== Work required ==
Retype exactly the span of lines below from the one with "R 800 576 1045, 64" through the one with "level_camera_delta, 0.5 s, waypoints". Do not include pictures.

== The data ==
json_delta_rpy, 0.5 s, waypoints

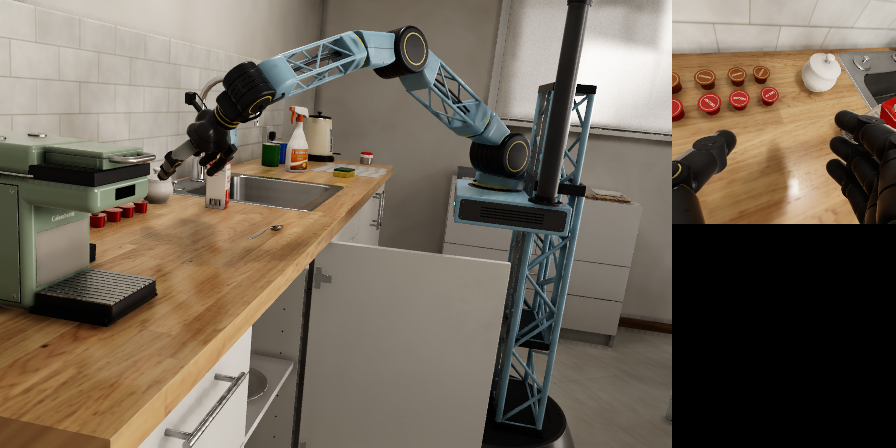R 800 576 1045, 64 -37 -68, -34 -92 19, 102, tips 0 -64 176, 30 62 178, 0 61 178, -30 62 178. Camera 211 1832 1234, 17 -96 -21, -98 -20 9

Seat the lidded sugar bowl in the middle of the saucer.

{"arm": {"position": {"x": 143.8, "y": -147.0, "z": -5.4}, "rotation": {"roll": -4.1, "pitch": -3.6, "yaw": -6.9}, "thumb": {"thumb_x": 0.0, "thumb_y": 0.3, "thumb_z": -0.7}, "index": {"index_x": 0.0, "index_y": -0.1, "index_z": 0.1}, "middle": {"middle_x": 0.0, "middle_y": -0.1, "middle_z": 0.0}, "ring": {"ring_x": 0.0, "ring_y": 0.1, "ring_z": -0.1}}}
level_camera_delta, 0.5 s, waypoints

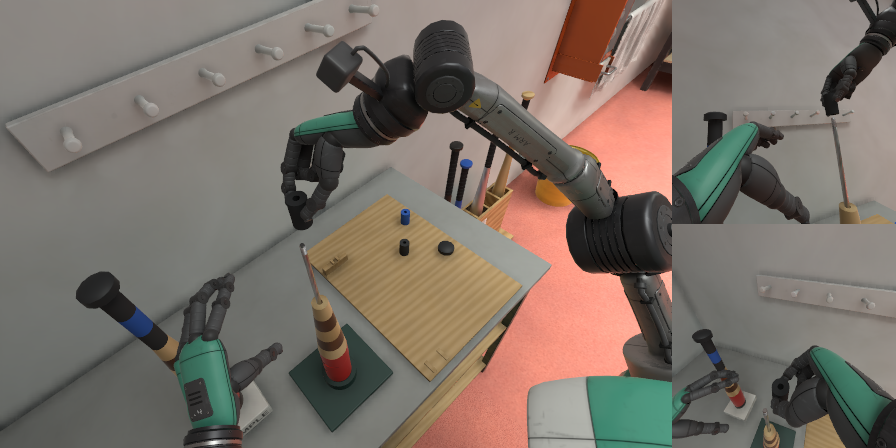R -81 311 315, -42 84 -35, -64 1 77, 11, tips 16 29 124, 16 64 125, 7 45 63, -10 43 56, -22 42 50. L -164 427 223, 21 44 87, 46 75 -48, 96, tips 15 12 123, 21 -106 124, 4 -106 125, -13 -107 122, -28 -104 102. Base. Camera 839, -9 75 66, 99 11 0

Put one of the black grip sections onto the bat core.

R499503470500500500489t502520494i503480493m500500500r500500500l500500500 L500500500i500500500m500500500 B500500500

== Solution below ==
R 800 576 1045, 64 -37 -68, -34 -92 19, 102, tips 0 -64 176, 30 62 178, 0 61 178, -30 62 178. Camera 211 1832 1234, 17 -96 -21, -98 -20 9

Seat the lidded sugar bowl in the middle of the saucer.

{"arm": {"position": {"x": 143.8, "y": -147.0, "z": -5.4}, "rotation": {"roll": -4.1, "pitch": -3.6, "yaw": -6.9}, "thumb": {"thumb_x": 0.0, "thumb_y": 0.3, "thumb_z": -0.7}, "index": {"index_x": 0.0, "index_y": -0.1, "index_z": 0.1}, "middle": {"middle_x": 0.0, "middle_y": -0.1, "middle_z": 0.0}, "ring": {"ring_x": 0.0, "ring_y": 0.1, "ring_z": -0.1}}}
level_camera_delta, 0.5 s, waypoints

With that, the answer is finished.